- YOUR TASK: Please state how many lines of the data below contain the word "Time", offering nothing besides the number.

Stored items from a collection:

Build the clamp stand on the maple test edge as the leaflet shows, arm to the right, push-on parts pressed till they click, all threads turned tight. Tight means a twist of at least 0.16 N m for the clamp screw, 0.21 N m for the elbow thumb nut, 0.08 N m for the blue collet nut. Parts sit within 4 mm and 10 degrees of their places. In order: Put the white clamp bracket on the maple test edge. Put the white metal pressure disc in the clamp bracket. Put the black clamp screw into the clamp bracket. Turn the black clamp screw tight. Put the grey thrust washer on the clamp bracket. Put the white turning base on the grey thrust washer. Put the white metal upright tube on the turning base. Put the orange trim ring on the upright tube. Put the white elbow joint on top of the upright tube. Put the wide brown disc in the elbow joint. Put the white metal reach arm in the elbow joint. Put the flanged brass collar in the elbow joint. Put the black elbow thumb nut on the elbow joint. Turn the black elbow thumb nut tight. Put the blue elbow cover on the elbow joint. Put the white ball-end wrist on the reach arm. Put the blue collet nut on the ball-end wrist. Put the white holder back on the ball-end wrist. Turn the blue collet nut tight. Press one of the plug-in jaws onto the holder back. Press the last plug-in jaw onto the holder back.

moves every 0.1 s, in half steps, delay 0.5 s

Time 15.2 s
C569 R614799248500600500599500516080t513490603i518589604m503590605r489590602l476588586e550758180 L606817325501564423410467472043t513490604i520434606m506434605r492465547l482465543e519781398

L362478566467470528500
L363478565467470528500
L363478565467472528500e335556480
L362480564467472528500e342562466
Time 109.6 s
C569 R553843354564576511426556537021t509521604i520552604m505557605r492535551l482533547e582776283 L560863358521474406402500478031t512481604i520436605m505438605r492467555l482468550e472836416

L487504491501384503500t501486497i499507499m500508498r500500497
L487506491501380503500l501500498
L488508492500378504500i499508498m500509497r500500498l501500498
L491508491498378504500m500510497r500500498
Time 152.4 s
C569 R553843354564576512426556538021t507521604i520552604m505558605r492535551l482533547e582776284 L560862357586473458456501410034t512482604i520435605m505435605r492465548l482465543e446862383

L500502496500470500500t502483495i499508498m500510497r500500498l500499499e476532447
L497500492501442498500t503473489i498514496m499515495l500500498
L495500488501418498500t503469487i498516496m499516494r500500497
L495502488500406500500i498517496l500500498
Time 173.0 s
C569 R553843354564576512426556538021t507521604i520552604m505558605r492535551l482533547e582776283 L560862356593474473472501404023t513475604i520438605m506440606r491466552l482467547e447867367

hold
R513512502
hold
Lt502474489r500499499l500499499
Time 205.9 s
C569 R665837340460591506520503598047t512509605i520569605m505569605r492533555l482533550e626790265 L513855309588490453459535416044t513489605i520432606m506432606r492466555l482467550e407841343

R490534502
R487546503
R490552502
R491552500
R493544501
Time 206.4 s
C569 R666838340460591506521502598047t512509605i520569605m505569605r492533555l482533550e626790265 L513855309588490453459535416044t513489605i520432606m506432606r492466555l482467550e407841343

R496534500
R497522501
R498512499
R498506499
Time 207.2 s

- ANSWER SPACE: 7